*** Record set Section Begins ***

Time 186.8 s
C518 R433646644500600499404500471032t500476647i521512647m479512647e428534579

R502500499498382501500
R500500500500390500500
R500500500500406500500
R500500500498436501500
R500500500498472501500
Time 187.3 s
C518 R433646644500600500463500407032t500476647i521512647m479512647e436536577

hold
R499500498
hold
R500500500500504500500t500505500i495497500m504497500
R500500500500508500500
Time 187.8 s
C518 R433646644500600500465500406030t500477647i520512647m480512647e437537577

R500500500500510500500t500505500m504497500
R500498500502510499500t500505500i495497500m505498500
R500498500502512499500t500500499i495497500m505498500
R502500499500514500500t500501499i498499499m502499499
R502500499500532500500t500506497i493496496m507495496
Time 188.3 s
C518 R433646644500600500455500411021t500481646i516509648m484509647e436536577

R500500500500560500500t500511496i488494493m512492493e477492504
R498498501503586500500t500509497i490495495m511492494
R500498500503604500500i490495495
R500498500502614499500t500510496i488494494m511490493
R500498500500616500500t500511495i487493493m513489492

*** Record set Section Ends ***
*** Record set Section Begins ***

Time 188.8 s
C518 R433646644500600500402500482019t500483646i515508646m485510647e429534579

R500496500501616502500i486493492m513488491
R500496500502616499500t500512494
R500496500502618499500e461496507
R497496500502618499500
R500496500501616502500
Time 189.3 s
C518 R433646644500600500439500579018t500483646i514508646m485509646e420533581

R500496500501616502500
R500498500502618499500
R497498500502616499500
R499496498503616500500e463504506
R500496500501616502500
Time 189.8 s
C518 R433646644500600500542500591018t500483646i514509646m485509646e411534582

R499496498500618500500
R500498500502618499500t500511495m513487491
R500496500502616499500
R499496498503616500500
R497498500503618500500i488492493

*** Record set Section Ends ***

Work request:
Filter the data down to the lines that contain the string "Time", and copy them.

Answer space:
Time 186.8 s
Time 187.3 s
Time 187.8 s
Time 188.3 s
Time 188.8 s
Time 189.3 s
Time 189.8 s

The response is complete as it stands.